Two decades of drilling relatively closely spaced wells, resulting in hundreds of thousands of wells, disrupted underground pressure and made it more difficult to extract oil from the ground.

“Wells is getting worse and it’s going to continue,” said Dane Gregoris, managing director of Enverus Intelligence Research.

But new innovations in oil, which began to be implemented more widely last year, have made hydraulic fracturing faster, less expensive and with a higher yield.

Advances in recent years include the ability to double the length of lateral wells to three miles and equipment capable of fracturing two or three wells simultaneously. Electric pumps can replace expensive, high-maintenance diesel equipment.

“Companies can now do (fracking) wells faster and more cheaply,” said Betty Jiang, an oil analyst at Barclays.

A drawback of new simultaneous fracturing technology, also called simul-frac, is that companies must have drilled many wells and be ready to move to the unison fracturing phase before they can proceed. The pumps inject fluids and extract oil and gas from two or three wells at the same time, instead of just one.

Because they act as an interconnected system, sinks cannot be added piecemeal. But companies eager to reduce costs have not deployed enough drilling rigs to fully capitalize on the innovations’ potential.

“Instead of drilling wells and getting production in a few months, you have to drill eight or 10 wells,” said Mike Oestmann, CEO of Tall City Exploration.

“That’s $100 million buried before we see any revenue,” he said. “For small businesses like Tall City, that’s a big challenge.”
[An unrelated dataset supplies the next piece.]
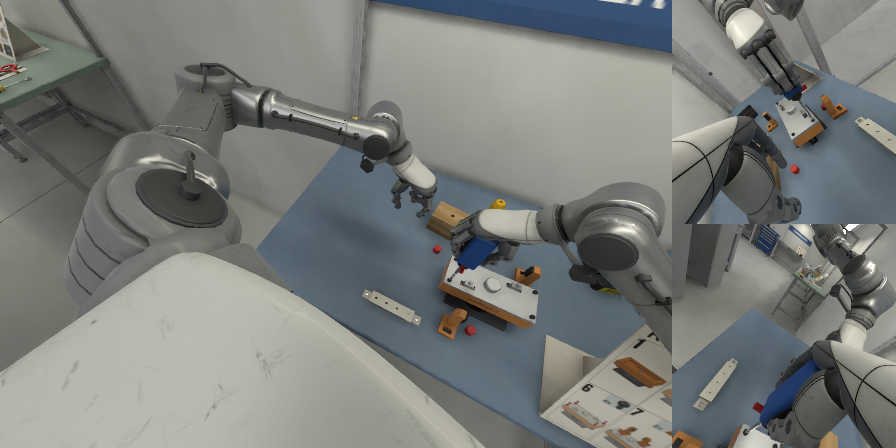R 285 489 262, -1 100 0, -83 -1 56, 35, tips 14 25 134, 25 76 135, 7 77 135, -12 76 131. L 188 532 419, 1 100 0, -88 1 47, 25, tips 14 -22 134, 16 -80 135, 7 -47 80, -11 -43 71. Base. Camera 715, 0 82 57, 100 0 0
The number of active drilling rigs in the United States this month fell nearly 18% from last year.

Simultaneous fracturing can also reduce well costs by $200,000 to $400,000, or 5 to 10 percent each, said Thomas Jacob, senior vice president of supply chain at researcher Rystad Energy estimates.

NEW TECHNOLOGY SUPPORTS RECORD PRODUCTION

Oil analysts predict that the use of the new technology will accelerate. “We saw a trend of companies moving toward co-fracking in the second half of last year, and that will only continue,” said Saeed Ali Muneeb of energy analysis firm Kayrros.

Well lengthening and advances in hydraulic fracturing techniques are more than offsetting declining productivity and limited drilling rigs, helping the United States achieve record oil production volumes.

Major U.S. shale-producing regions are expected to reach their highest production in five months next month, with production from new wells up 28% from last year, according to the Energy Information Administration. UNITED STATES.

“Companies are increasingly refining and getting better at hydraulic fracturing,” Oestmann said. “Without them, production would fall.”

The innovations will gain momentum once major producers like Exxon Mobil Corp and Chevron Corp adopt them more widely, shale experts said.

Mid-sized companies, like Pioneer Natural Resources, that can bear the costs, have been early adopters of the new methods. These positive results make them more attractive to large companies like Exxon, which is awaiting regulatory approval to buy Pioneer.

But the biggest shale producers have pledged to use oil revenues to fund shareholder returns rather than drilling expansion. Two of the largest shale oil operators, Exxon and Chevron, have missed their Permian production targets in recent years.

Exxon said its own new hydraulic fracturing technology would allow it to extract an additional 700,000 barrels of oil equivalent per day (boed) from Pioneer assets by 2027, tripling production to 2 million boed.

Chevron is increasingly using simulated fracturing and says the technique will help it increase Permian production by 10% this year, to 900,000 boed. It has also completed a triple fracking pilot project and plans to use it more widely, a spokesperson said.